The future of higher education in Tasmania is at the crossroads.
The Abbott Governments $5 billion cuts to higher education will be felt hardest at regional universities, such as the University of Tasmania.
The changes to higher education will see fee rises of 40 to 60 per cent to recoup the shortfall and a real interest rate of up to 6 per cent on debts. Our fair and equitable higher education system will come to an end.
Student fees will rise, courses will be slashed and research abandoned.
As many Tasmanian students prepare to graduate at ceremonies next month, others are facing a future of higher fees and crippling debt.
Many Tasmanians will not be able to afford a $100,000 price tag for a degree.
Modelling by the University of Melbourne shows that a course such as medicine could cost between $117,000 and $203,000 over the course of a degree, while the debt for a veterinary science degree could take 45 years to repay.
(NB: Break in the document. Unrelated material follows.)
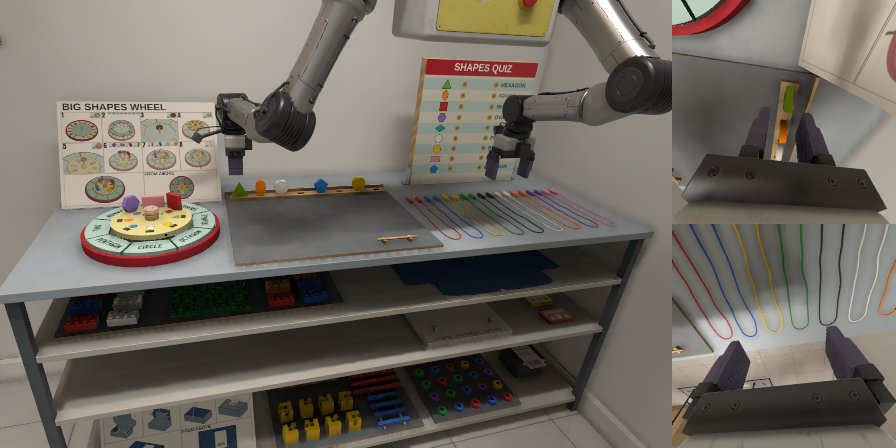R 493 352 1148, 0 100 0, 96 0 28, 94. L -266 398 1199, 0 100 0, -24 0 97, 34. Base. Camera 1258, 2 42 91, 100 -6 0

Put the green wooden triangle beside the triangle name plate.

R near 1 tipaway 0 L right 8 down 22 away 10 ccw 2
UTAS has indicated it will have a $30 million cut to its annual budget. In an email to students, Vice Chancellor Professor Peter Rathjen said: In a world where competition is intensified, specialisation is encouraged and the demand on students to fund our activities is increased, we may also need to evaluate which aspects of our mission must be assigned higher value and which, regrettably, may need to be diminished or abandoned.
The dilemma for UTAS will be in setting fees in the face of the Abbott Governments broken promise that there would be no cuts to education.
The changes to higher education were described as a crime by Nobel prizewinning economist, Professor Joseph Stiglitz.
He said the United States private for-profit university system was a disaster and exploited poor children.
The changes to Australias higher education sector will create greater inequality.
Smaller universities, such as UTAS, with a higher proportion of students from low- income families, will have to raise their fees.
Two Hobart parents recently sent me a letter expressing their dismay at the higher education changes and how their children may not be able to go to university.
They wrote: Both are doing very well academically and would be able to undertake a variety of courses including the more demanding ones.
We are very concerned that they will either be deterred from entering university or will be burdened with massive debts if they do so.
The proposals are also socially unjust they would favour wealthier families where the parents can afford to pay their childrens university fees.
At Budget Estimates hearings the Department of Education confirmed that more than $172 million would be cut from equity funding for low-income students attending university.
The slashing of equity funding will do nothing to help students from low and middle- income families from fulfilling their ambition to go to university. They will be discouraged from studying because they will be faced with crippling debts.
Without equitable access to higher education, Tasmania will not be able to build a strong and smart economy in the 21st century.
Tony Abbotts cuts to higher education will force many Tasmanians to give up their hopes of going to university.
Labor will not support cuts to university funding and student support.
We will not support a system of higher fees, bigger student debt, reduced access and greater inequality.